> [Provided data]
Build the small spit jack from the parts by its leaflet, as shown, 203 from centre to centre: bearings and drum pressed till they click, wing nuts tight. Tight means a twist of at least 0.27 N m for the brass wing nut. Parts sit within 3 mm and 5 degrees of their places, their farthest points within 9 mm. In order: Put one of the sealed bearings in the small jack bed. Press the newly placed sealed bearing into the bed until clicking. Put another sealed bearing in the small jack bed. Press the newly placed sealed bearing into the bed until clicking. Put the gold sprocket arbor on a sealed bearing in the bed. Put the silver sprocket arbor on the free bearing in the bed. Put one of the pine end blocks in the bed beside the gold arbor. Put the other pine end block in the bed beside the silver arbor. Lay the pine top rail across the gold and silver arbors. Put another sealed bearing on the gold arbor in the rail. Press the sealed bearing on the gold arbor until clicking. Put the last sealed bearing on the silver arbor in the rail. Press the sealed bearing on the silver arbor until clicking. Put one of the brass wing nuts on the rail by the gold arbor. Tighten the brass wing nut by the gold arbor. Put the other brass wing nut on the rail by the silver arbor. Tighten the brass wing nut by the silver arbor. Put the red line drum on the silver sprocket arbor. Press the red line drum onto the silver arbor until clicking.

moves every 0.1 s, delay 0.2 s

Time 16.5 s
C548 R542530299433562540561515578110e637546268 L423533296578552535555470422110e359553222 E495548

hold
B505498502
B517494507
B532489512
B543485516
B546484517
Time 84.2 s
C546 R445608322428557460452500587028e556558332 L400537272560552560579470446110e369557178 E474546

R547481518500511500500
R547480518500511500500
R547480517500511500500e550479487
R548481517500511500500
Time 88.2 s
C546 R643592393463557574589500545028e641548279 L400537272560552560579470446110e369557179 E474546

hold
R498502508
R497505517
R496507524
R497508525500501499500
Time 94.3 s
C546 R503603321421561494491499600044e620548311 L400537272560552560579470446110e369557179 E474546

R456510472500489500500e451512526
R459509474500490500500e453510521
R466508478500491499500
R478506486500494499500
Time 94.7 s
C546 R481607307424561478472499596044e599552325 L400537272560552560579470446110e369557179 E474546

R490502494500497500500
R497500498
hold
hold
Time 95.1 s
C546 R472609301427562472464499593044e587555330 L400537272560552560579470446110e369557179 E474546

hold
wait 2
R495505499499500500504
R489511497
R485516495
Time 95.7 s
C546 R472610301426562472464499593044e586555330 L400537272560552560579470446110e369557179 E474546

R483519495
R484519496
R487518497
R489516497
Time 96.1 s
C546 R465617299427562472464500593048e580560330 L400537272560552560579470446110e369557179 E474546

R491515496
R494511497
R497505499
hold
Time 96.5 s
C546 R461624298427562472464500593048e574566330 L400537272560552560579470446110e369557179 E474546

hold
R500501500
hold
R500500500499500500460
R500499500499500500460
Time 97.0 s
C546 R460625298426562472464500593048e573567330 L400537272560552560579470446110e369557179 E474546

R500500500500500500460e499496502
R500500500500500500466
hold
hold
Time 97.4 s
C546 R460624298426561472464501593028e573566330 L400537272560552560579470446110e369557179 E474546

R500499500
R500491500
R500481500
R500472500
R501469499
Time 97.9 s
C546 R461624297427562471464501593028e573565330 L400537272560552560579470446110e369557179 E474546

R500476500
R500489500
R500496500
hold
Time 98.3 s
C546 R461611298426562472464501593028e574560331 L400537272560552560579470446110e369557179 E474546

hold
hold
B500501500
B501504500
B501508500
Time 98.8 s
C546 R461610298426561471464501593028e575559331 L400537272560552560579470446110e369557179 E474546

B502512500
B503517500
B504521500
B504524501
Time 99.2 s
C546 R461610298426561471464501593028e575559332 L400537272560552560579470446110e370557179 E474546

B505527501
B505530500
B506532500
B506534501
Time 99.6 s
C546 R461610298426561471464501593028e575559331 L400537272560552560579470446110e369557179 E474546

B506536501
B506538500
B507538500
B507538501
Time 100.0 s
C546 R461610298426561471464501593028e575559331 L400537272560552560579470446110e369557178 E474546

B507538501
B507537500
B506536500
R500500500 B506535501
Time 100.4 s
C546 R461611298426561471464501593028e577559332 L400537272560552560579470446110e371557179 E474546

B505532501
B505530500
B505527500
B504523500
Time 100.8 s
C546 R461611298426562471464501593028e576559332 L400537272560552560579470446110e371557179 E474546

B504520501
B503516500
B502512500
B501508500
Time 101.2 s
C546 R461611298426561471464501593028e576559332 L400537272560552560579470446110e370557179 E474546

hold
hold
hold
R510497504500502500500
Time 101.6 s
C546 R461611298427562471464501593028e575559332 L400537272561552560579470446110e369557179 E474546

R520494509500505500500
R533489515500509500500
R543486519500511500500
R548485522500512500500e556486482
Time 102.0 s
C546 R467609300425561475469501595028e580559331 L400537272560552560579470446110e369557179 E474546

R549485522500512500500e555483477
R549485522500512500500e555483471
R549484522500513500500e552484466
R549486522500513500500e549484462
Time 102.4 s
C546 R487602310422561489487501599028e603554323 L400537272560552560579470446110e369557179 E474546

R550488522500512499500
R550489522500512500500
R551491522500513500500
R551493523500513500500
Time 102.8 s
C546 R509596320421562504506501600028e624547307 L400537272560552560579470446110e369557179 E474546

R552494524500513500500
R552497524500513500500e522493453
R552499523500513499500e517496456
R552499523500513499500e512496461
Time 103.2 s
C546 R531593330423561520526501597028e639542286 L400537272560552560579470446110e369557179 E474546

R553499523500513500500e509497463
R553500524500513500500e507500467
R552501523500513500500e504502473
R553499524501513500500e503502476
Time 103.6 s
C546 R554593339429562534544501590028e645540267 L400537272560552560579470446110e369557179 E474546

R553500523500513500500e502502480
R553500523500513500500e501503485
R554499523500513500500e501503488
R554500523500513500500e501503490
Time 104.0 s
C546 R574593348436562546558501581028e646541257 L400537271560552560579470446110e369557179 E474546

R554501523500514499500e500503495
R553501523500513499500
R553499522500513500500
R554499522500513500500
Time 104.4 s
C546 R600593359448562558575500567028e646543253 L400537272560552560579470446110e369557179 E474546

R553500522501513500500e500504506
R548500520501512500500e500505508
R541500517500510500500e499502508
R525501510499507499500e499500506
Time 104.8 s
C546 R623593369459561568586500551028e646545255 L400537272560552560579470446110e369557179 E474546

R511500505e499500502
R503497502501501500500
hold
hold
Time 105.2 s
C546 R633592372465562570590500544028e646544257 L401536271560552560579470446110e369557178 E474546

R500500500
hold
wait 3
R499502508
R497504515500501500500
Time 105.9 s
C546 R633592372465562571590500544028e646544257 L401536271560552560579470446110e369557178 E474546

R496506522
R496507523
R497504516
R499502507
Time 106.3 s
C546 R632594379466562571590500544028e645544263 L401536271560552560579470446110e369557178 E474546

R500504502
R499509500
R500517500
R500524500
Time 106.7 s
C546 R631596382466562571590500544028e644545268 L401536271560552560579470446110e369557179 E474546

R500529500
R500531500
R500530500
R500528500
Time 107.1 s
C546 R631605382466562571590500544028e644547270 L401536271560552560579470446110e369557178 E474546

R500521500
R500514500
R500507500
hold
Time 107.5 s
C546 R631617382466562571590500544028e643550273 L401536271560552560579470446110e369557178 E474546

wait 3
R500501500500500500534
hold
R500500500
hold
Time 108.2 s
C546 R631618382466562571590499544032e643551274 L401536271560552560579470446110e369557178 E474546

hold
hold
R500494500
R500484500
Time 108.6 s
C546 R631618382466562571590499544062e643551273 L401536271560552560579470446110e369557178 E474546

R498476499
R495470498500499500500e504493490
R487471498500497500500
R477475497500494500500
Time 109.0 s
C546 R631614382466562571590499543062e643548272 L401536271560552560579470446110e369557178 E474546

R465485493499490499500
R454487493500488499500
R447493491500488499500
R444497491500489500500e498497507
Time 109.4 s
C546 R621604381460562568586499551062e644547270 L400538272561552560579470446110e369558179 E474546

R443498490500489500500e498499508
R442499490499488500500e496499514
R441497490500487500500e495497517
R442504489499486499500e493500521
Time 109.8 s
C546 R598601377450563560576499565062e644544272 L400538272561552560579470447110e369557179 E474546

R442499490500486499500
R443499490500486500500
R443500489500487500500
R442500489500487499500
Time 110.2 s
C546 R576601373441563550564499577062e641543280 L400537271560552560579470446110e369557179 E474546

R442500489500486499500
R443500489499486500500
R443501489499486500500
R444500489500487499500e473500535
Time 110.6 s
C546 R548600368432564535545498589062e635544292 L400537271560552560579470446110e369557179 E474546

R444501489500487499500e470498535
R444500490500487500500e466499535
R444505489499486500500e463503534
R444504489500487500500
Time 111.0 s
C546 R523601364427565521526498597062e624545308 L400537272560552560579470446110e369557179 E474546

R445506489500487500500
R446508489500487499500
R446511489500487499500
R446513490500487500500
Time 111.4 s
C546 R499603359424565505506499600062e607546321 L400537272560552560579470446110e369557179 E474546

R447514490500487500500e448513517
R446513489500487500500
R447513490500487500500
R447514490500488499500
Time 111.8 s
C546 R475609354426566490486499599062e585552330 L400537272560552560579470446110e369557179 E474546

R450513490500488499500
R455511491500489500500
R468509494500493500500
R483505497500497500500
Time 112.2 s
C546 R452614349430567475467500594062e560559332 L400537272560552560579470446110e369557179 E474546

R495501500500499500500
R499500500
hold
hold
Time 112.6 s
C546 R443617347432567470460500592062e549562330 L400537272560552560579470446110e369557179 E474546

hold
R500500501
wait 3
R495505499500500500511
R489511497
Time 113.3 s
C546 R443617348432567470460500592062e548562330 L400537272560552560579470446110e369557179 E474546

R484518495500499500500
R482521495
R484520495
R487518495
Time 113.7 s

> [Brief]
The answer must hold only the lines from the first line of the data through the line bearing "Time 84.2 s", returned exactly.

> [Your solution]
Build the small spit jack from the parts by its leaflet, as shown, 203 from centre to centre: bearings and drum pressed till they click, wing nuts tight. Tight means a twist of at least 0.27 N m for the brass wing nut. Parts sit within 3 mm and 5 degrees of their places, their farthest points within 9 mm. In order: Put one of the sealed bearings in the small jack bed. Press the newly placed sealed bearing into the bed until clicking. Put another sealed bearing in the small jack bed. Press the newly placed sealed bearing into the bed until clicking. Put the gold sprocket arbor on a sealed bearing in the bed. Put the silver sprocket arbor on the free bearing in the bed. Put one of the pine end blocks in the bed beside the gold arbor. Put the other pine end block in the bed beside the silver arbor. Lay the pine top rail across the gold and silver arbors. Put another sealed bearing on the gold arbor in the rail. Press the sealed bearing on the gold arbor until clicking. Put the last sealed bearing on the silver arbor in the rail. Press the sealed bearing on the silver arbor until clicking. Put one of the brass wing nuts on the rail by the gold arbor. Tighten the brass wing nut by the gold arbor. Put the other brass wing nut on the rail by the silver arbor. Tighten the brass wing nut by the silver arbor. Put the red line drum on the silver sprocket arbor. Press the red line drum onto the silver arbor until clicking.

moves every 0.1 s, delay 0.2 s

Time 16.5 s
C548 R542530299433562540561515578110e637546268 L423533296578552535555470422110e359553222 E495548

hold
B505498502
B517494507
B532489512
B543485516
B546484517
Time 84.2 s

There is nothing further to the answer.